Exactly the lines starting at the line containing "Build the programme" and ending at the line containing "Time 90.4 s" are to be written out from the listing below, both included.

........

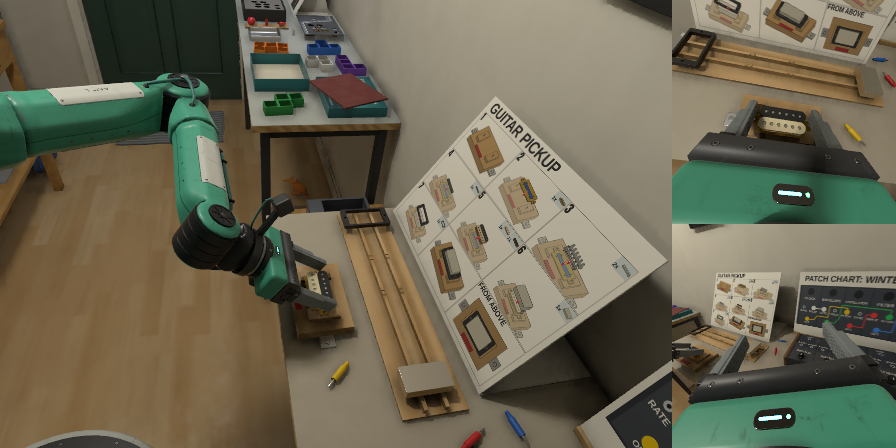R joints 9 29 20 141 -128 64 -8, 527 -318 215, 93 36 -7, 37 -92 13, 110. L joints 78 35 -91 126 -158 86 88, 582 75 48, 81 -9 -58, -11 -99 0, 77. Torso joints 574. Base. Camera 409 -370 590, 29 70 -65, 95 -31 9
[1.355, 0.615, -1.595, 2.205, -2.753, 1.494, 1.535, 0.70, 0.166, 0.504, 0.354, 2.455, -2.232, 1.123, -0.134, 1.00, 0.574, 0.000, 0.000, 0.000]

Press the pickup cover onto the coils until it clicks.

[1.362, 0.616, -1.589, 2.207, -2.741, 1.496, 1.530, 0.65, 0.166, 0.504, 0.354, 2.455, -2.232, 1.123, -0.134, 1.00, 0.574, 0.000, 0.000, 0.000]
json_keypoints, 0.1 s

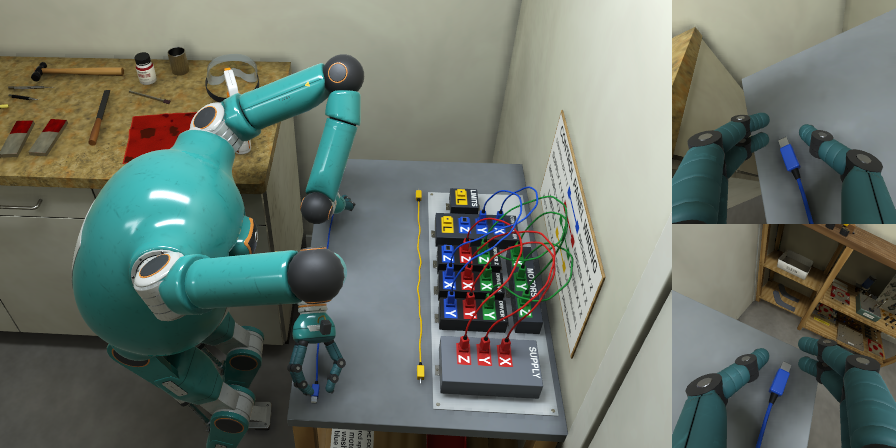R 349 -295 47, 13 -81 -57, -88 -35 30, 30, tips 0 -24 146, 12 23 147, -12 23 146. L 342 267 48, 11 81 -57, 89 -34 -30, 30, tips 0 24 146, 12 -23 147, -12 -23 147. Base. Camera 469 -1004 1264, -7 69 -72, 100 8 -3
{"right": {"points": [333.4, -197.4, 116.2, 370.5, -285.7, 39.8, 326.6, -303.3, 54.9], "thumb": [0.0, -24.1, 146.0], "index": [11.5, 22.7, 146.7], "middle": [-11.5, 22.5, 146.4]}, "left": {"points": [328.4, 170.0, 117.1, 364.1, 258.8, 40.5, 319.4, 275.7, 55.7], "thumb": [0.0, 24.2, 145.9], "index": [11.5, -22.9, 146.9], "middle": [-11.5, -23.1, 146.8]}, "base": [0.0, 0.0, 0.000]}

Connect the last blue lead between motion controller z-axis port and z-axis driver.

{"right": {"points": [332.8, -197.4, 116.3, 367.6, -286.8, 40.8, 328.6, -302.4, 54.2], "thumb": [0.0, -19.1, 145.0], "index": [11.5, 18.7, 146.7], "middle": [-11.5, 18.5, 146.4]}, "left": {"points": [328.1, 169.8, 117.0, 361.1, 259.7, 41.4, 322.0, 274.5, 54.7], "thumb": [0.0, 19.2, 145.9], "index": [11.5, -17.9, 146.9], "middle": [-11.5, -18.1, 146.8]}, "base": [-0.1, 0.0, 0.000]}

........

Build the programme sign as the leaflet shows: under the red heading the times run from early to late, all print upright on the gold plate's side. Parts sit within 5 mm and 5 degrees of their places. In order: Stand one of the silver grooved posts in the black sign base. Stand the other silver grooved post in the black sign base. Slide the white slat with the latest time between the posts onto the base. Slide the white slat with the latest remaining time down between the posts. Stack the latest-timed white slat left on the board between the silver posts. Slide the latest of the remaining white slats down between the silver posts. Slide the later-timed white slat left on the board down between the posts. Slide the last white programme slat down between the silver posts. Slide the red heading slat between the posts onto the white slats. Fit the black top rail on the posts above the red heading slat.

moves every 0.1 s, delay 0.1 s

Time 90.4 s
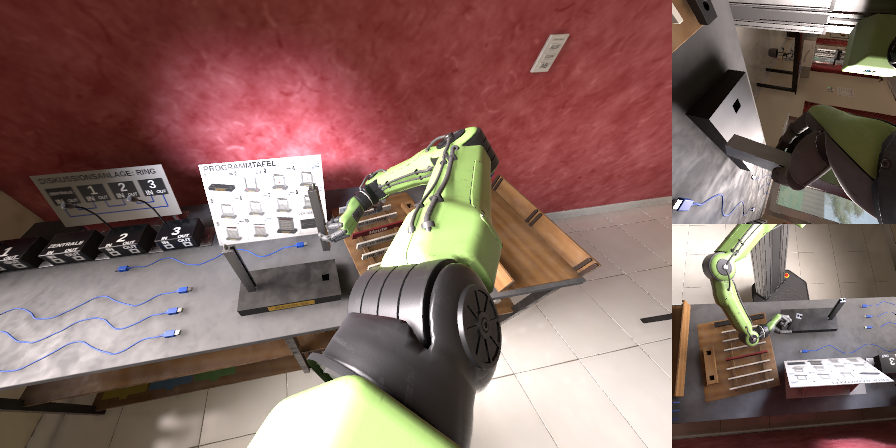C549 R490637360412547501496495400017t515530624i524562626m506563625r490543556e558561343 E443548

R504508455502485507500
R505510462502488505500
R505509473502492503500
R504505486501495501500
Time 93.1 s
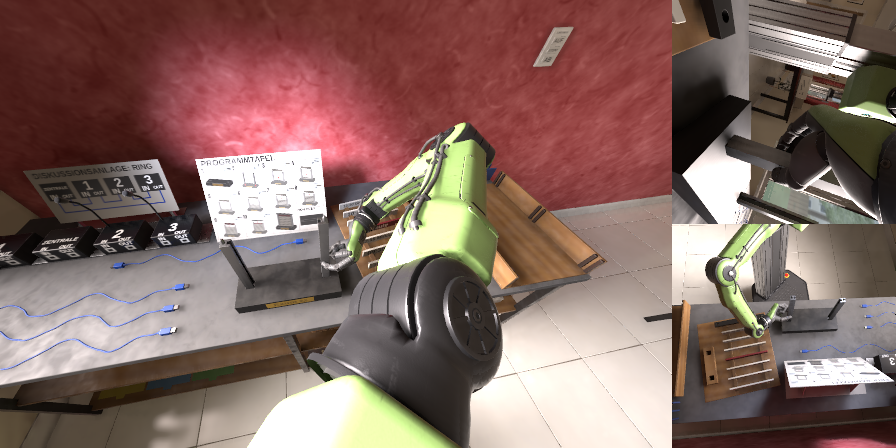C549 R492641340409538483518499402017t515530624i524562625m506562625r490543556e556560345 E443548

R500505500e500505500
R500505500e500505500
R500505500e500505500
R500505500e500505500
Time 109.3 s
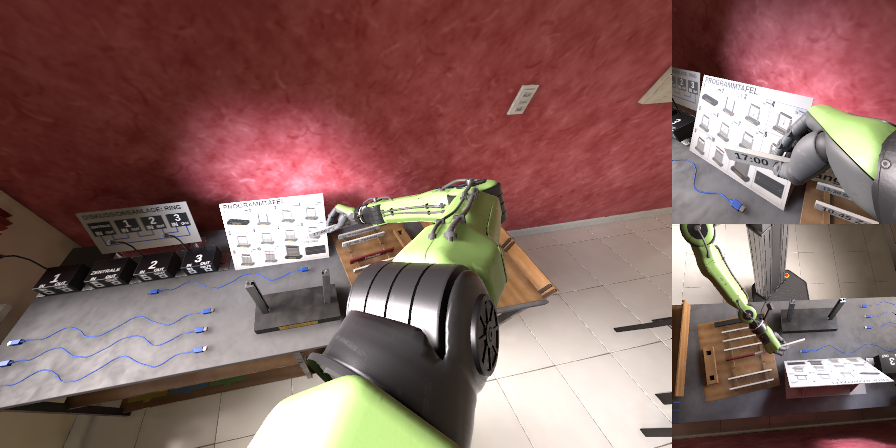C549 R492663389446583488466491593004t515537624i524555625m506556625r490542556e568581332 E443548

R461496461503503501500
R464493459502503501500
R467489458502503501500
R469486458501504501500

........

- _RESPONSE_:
Build the programme sign as the leaflet shows: under the red heading the times run from early to late, all print upright on the gold plate's side. Parts sit within 5 mm and 5 degrees of their places. In order: Stand one of the silver grooved posts in the black sign base. Stand the other silver grooved post in the black sign base. Slide the white slat with the latest time between the posts onto the base. Slide the white slat with the latest remaining time down between the posts. Stack the latest-timed white slat left on the board between the silver posts. Slide the latest of the remaining white slats down between the silver posts. Slide the later-timed white slat left on the board down between the posts. Slide the last white programme slat down between the silver posts. Slide the red heading slat between the posts onto the white slats. Fit the black top rail on the posts above the red heading slat.

moves every 0.1 s, delay 0.1 s

Time 90.4 s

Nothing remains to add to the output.